Communication is so important because, faced with blank slate of silence, a company’s partners and clients can experience a higher degree of uncertainty or a sense of disconnection that erodes morale, said Gregory Tannor, an executive managing director and principal in the New York City office of Lee & Associates. With more than 20,000 confirmed COVID-19 cases in Manhattan at press time, New York is the national epicenter of the pandemic. People in the region are hurting, Tannor said, and the need for human connection and reassurance is acute. In such a context, staying in contact with one another can be beneficial, even if the subject is not strictly business. “It could be sharing photos of pets,” he said, “or the hikes that people go on, or just asking them how their families are.”

“We are focused on getting our communication so good that, when we come back, we are even closer than when we left”

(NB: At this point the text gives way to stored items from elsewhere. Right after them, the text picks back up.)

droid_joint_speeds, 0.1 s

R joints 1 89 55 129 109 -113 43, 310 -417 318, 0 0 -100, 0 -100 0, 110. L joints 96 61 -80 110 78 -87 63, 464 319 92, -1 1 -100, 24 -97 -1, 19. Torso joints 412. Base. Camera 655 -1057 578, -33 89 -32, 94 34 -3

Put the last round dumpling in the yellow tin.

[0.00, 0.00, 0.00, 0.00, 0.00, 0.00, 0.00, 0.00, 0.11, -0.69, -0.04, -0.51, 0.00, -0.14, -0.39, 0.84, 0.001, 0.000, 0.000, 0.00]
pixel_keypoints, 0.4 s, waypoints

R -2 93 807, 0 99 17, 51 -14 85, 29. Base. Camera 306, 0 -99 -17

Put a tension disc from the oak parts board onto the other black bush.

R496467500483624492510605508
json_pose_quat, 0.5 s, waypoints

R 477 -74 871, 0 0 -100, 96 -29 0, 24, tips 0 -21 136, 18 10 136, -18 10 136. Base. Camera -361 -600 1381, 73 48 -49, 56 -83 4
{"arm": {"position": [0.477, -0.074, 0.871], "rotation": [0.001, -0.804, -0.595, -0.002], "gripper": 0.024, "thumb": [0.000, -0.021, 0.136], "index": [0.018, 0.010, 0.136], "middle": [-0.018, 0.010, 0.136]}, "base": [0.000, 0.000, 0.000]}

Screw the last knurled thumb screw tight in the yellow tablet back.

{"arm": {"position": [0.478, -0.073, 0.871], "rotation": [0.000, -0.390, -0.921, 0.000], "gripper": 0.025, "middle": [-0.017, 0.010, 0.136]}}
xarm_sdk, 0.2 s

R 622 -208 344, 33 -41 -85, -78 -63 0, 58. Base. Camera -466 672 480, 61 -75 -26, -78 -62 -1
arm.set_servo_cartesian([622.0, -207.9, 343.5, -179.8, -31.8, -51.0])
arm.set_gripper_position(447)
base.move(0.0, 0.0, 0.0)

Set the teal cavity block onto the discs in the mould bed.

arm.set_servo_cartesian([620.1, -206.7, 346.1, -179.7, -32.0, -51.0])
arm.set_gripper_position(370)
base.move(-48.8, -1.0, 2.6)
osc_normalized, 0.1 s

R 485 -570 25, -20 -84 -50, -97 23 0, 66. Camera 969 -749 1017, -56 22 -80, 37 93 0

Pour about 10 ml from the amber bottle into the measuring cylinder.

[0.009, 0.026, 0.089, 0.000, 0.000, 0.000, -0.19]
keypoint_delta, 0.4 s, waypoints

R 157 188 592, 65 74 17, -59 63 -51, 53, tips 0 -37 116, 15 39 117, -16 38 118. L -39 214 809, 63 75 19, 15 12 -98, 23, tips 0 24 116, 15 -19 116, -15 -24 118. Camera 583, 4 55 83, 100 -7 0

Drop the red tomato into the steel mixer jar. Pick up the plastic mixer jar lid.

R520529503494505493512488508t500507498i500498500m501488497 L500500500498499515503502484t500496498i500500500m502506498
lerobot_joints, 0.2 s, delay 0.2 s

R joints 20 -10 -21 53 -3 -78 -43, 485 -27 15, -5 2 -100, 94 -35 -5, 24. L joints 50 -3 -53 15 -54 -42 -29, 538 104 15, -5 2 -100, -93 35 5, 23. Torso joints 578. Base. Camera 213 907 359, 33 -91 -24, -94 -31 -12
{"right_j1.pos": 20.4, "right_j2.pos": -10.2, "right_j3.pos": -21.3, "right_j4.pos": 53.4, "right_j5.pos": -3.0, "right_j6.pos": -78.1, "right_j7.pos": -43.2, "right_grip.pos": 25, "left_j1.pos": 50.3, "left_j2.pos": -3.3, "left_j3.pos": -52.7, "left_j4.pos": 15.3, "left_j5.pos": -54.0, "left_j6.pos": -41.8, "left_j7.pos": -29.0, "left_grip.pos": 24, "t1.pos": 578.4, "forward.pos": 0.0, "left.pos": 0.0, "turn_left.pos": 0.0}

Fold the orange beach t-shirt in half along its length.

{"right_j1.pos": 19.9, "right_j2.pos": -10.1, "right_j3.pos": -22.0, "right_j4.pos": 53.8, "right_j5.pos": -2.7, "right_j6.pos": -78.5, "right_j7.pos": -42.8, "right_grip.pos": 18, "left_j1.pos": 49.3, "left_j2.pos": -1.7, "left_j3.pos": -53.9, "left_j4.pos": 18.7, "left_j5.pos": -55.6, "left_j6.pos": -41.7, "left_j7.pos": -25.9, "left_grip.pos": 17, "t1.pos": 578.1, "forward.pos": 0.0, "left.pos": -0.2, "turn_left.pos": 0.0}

Indeed, these kinds of communications may be more viable right now than making hard-and-fast declarations about the highly uncertain future. “The biggest challenge that all organizations have faced is the fluid nature of the crisis and the dissemination of reliable and actionable information at the federal and state levels,” Winter said. “It is extremely difficult to build a communications strategy when information is changing minute by minute and day by day.”

Blanket communications could be a mistake too for landlords, given the uneven effects of the crisis on different retailers in their portfolios, said Jason Baker, co-founder of Houston brokerage firm Baker Katz and executive director of the X Team Retail Advisors network. Some retailers are operating as normal, he notes, while others are completely closed, and still others are maintaining modified hours or truncated services — such as restaurants that have moved to takeout-only policies. “It’s important to understand the specific retailer, the nature of their business, operating history [and] creditworthiness, and to deliver a unique message with that tenant’s specific situation in mind,” Baker said. He, too, emphasizes the importance of maintaining a collaborative mindset. “At this point, tenants aren’t quite sure, in many cases, what questions to even ask,” Baker said. “Remain a partner through this process and work with them while they figure out a way forward.”

Having rapidly put up communications tools, NewMark Merrill is perfecting its approach, says Sigal. “We are now all linked remotely, and we have had some great calls over videoconferencing,” he said. “We are focused on getting our communication so good that, when we come back, we are even closer than when we left.”

According to Winter, though, smaller retailers and landlords face a tougher challenge on the communication front: Many have always used physical spaces as their primary medium. “It is hard to believe, but some do not have a website, and many others do not have active social-media channels,” Winter said. “The retailers and centers that are getting it right are thinking differently, leveraging technologies and tools, stepping up instead of stepping back and investing deeply in their virtual connection with audiences.”